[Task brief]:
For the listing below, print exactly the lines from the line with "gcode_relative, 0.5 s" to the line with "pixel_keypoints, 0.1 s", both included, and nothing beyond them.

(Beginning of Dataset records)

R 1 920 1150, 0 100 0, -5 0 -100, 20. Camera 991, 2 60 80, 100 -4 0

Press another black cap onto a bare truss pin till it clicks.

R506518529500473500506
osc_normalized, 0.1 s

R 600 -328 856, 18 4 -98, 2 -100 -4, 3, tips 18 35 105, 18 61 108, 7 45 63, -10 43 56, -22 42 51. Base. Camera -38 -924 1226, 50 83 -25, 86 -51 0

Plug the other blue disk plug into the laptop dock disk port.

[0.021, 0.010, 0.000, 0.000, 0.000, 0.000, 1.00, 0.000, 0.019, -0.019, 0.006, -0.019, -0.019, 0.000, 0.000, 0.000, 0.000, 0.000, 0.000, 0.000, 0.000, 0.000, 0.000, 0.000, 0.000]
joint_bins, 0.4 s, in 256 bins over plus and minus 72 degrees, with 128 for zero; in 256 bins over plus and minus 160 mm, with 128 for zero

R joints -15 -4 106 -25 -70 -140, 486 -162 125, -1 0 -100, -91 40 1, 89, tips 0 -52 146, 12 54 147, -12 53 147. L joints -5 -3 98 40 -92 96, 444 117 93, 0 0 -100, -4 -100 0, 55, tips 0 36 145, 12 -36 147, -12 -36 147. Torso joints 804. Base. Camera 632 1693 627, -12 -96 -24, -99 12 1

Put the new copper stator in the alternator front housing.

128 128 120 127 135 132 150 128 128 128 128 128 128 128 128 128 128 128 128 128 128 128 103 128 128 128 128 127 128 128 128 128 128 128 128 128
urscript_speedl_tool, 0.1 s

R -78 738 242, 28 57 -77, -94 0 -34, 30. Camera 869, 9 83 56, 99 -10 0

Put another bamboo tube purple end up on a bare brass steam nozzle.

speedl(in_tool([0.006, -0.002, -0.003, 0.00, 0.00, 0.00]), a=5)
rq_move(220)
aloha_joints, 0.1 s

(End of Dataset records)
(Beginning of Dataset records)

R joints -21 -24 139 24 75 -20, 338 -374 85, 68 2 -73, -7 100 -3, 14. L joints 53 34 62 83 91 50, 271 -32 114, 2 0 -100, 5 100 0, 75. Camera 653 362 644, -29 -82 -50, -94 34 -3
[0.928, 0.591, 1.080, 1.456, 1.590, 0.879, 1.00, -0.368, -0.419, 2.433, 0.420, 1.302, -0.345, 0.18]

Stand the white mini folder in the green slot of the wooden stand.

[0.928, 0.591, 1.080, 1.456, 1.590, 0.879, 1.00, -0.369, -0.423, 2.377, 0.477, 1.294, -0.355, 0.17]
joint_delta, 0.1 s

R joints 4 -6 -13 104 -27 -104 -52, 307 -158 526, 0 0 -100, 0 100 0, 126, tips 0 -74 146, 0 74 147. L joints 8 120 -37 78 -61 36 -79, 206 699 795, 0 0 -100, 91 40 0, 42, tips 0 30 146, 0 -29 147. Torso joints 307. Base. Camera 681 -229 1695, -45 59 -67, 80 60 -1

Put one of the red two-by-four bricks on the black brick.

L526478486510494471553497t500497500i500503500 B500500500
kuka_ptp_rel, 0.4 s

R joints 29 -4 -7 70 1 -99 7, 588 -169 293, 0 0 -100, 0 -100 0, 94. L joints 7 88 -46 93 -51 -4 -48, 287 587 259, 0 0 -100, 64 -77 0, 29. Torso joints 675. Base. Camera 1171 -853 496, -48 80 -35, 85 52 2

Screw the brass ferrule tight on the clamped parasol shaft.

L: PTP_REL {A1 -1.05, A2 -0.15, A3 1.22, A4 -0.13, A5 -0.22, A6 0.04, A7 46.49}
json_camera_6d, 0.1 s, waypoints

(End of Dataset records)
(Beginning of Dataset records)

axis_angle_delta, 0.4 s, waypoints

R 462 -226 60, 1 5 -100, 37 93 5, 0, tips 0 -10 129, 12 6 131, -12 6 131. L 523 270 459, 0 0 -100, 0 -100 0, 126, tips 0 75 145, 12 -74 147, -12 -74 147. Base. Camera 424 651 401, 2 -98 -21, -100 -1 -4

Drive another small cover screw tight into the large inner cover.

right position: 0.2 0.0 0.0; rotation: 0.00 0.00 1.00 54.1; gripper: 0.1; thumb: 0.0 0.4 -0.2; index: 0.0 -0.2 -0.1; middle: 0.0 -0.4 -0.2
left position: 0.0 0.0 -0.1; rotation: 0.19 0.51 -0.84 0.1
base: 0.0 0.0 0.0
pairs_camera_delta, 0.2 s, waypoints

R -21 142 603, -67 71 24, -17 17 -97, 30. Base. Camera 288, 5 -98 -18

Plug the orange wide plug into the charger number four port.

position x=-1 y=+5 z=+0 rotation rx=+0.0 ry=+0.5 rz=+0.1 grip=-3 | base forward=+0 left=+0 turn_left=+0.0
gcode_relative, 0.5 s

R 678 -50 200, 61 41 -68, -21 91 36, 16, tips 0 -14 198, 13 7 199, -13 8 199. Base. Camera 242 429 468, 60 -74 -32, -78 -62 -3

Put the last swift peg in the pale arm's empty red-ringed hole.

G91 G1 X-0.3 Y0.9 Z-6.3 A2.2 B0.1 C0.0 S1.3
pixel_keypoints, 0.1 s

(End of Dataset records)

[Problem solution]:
gcode_relative, 0.5 s

R 678 -50 200, 61 41 -68, -21 91 36, 16, tips 0 -14 198, 13 7 199, -13 8 199. Base. Camera 242 429 468, 60 -74 -32, -78 -62 -3

Put the last swift peg in the pale arm's empty red-ringed hole.

G91 G1 X-0.3 Y0.9 Z-6.3 A2.2 B0.1 C0.0 S1.3
pixel_keypoints, 0.1 s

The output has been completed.